Frequently asked questions

Is Bitcoin legal in Japan?

Yes. Japan was among the earliest major countries to establish a clear legal framework for cryptocurrency, with the Payment Services Act amendment in April 2017 legalizing Bitcoin as a payment method. Crypto exchanges must obtain a Japan Financial Services Agency (JFSA) licence. Japan is often described as one of the most crypto-regulatory-mature markets globally.

Which exchanges are licensed in Japan?

JFSA-licensed exchanges include bitFlyer, Coincheck, Bitbank, GMO Coin, DMM Bitcoin, SBI VC Trade, Rakuten Wallet, and Liquid Japan. Each has different asset coverage, fee structures, and user experience. Japan’s licensing process is rigorous, so all licensed exchanges meet substantial regulatory standards.
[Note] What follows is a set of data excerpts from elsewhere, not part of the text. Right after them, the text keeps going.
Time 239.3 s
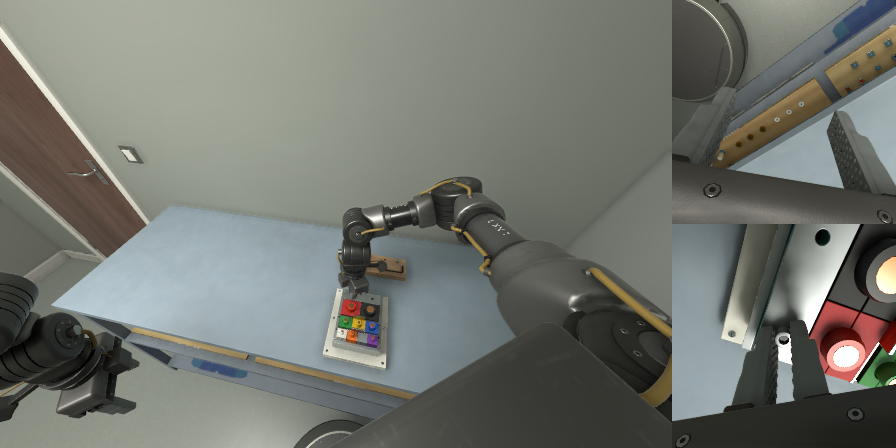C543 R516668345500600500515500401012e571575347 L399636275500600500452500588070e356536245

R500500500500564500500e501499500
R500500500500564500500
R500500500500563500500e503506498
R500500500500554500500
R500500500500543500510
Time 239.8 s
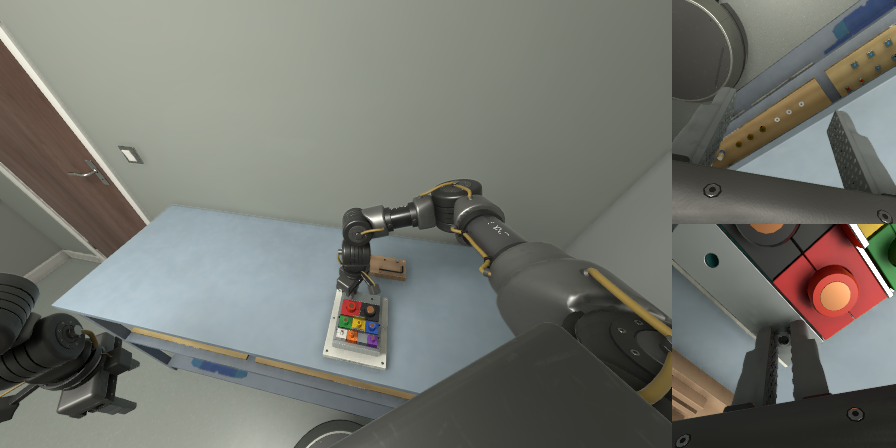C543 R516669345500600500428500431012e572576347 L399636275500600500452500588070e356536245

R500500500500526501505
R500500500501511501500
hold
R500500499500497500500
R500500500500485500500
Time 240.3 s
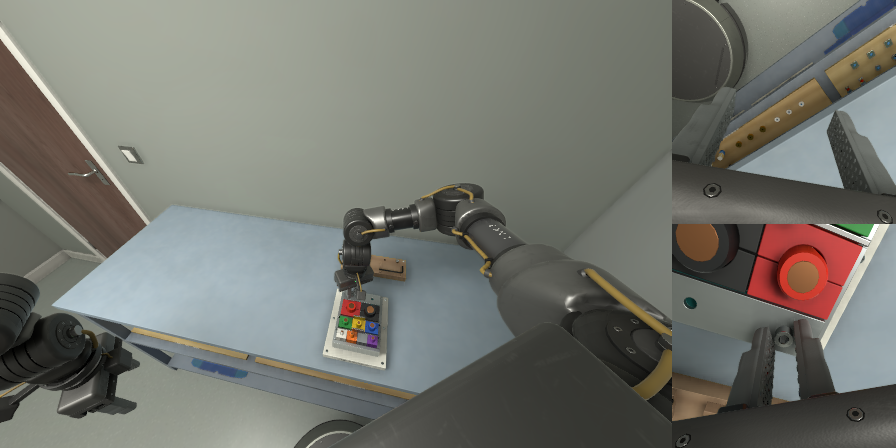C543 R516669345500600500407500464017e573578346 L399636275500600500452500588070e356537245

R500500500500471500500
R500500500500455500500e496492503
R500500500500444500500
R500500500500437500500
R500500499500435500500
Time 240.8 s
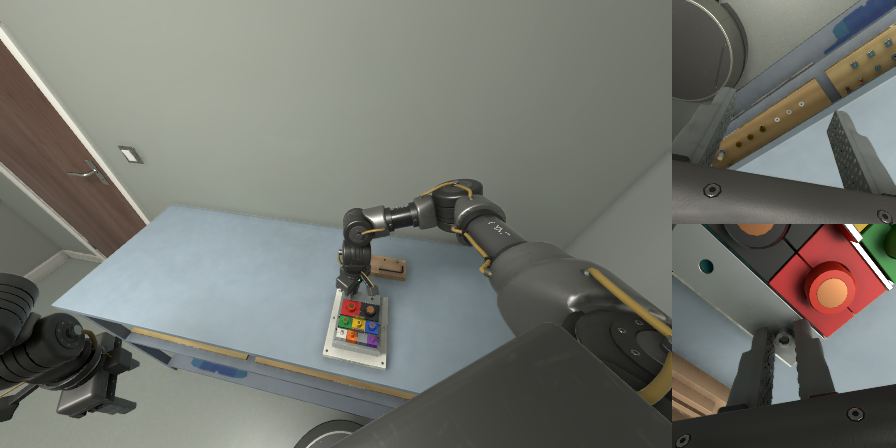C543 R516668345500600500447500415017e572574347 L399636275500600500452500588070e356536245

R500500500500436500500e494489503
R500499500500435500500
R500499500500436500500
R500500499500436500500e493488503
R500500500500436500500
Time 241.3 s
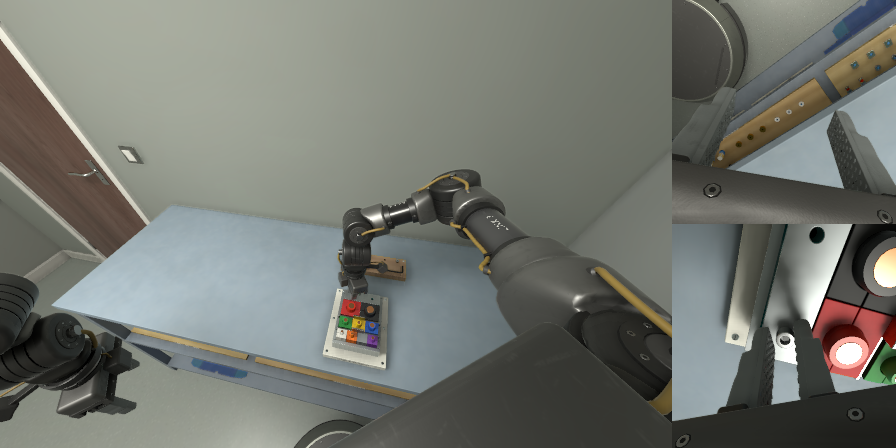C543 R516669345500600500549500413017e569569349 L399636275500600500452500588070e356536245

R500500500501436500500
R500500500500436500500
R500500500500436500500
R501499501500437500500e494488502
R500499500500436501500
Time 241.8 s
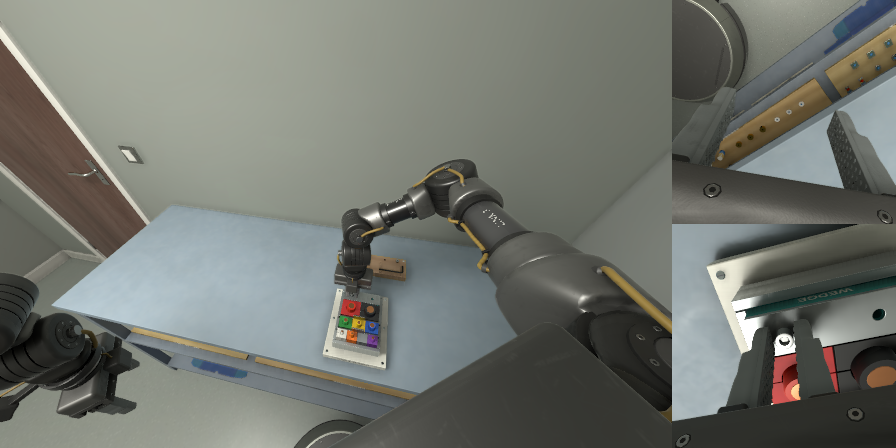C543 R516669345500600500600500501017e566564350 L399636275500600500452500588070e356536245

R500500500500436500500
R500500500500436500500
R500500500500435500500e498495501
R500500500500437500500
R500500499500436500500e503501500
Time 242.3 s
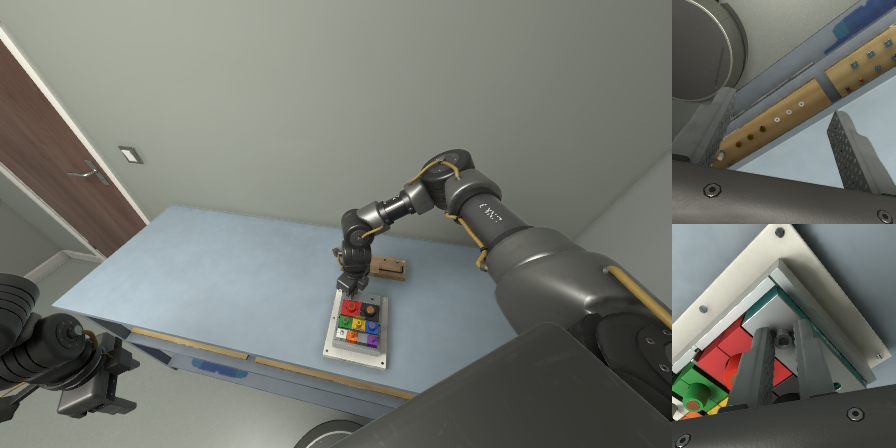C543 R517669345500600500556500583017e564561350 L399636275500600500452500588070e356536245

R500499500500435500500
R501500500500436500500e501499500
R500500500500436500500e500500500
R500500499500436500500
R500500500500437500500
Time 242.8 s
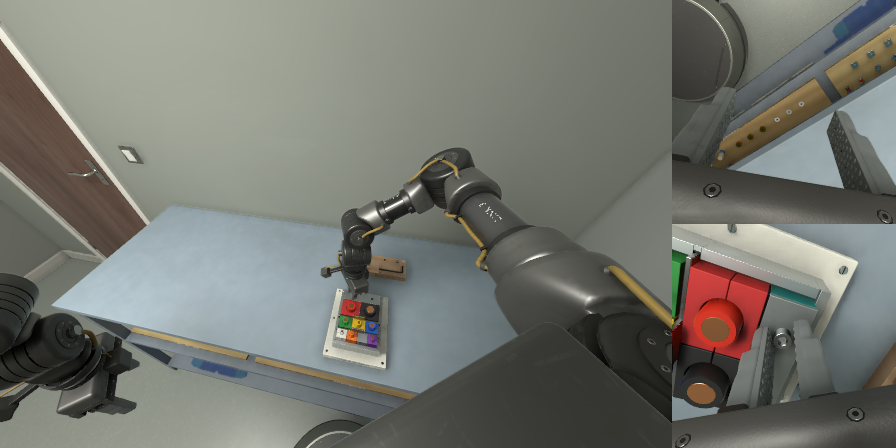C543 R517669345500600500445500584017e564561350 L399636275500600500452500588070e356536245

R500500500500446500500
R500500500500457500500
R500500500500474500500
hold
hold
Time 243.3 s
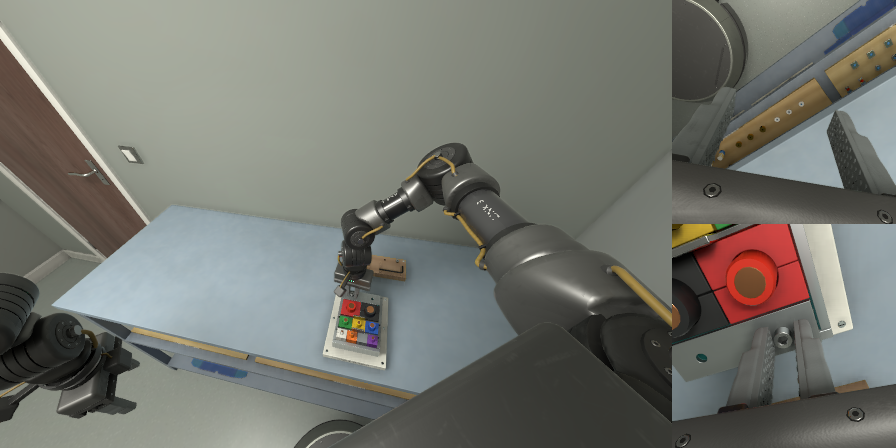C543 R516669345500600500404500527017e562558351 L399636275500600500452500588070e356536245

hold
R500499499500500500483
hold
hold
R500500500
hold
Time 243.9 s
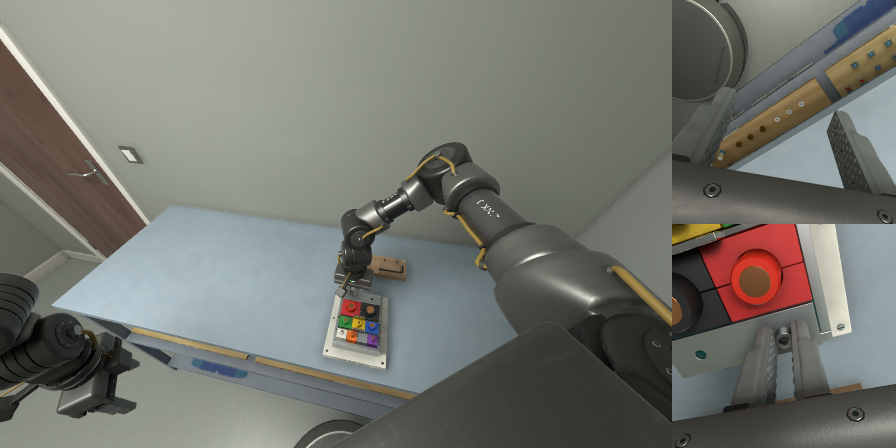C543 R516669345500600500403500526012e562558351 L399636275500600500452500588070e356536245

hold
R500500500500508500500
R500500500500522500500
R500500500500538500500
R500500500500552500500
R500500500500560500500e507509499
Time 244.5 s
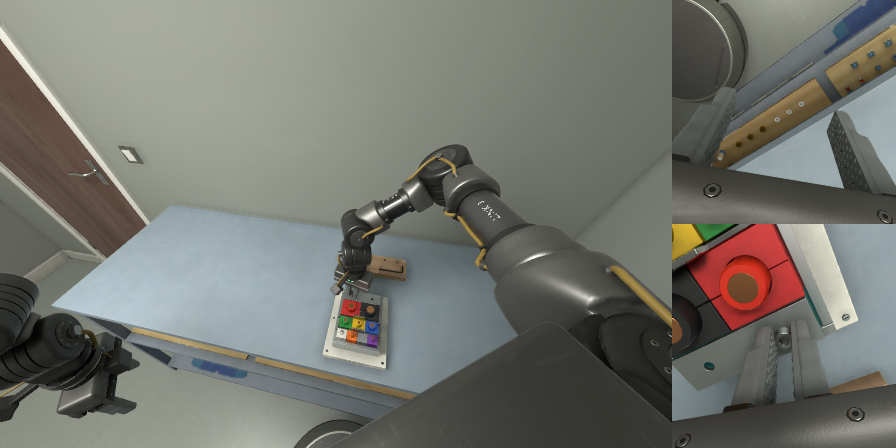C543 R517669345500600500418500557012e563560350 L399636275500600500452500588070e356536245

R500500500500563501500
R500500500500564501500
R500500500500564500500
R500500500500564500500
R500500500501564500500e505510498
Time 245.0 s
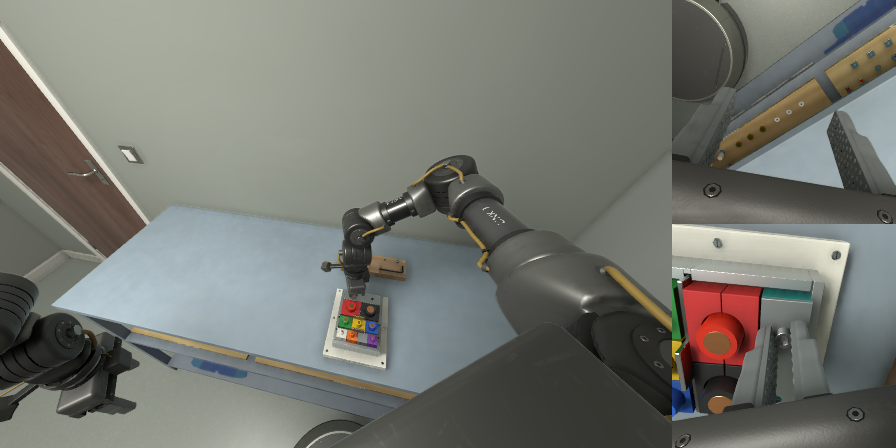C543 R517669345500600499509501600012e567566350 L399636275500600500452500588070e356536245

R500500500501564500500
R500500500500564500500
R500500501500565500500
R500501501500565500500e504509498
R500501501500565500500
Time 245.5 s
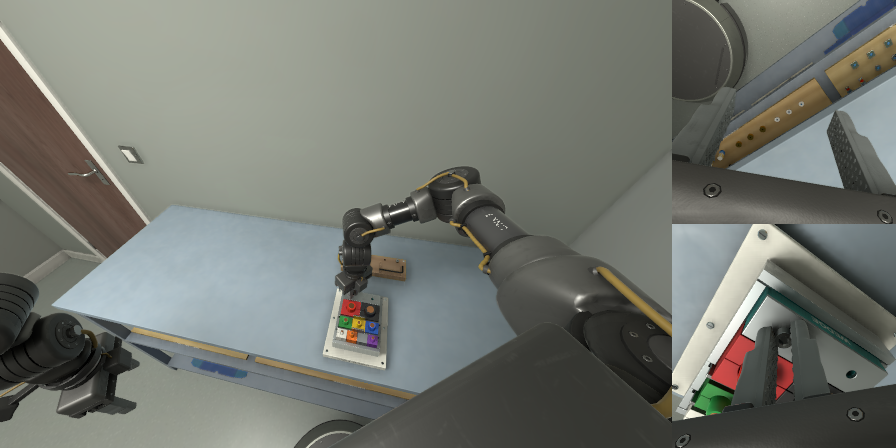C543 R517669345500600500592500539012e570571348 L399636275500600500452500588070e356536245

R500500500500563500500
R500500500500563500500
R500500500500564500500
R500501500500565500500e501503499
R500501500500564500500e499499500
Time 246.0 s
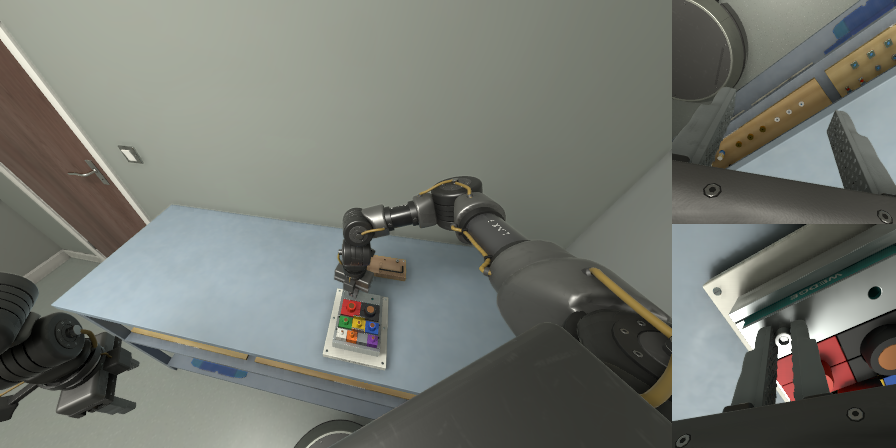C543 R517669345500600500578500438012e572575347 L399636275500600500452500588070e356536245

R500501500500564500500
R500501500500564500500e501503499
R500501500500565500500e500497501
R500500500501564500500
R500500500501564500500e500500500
How is Bitcoin taxed in Japan?

Japan taxes cryptocurrency gains as miscellaneous income (zatsu-shotoku) at progressive rates up to 55% (including residential tax). This is significantly higher than capital gains treatment for stocks (typically 20%). Losses cannot offset other income. This unfavorable treatment has been controversial and subject to ongoing reform discussions. Long-term holders benefit least from this structure.

How do I deposit yen to buy Bitcoin?

Japanese exchanges accept JPY via domestic bank transfer (most common, 1-2 business days, small fees), Pay-easy, convenience store payments (at some exchanges), and credit cards (at limited exchanges). SBI VC Trade, Rakuten Wallet, and others integrate with their parent banking/finance groups for smoother on-ramps.

Should I leave Bitcoin on a Japanese exchange?

Japanese exchange security is relatively strong post-Mt. Gox and Coincheck incidents — JFSA requires cold storage of most customer funds, segregation requirements, and insurance against losses. However, self-custody still eliminates counterparty risk entirely. Hardware wallets are widely available and legal. The choice depends on your holdings size and technical comfort level.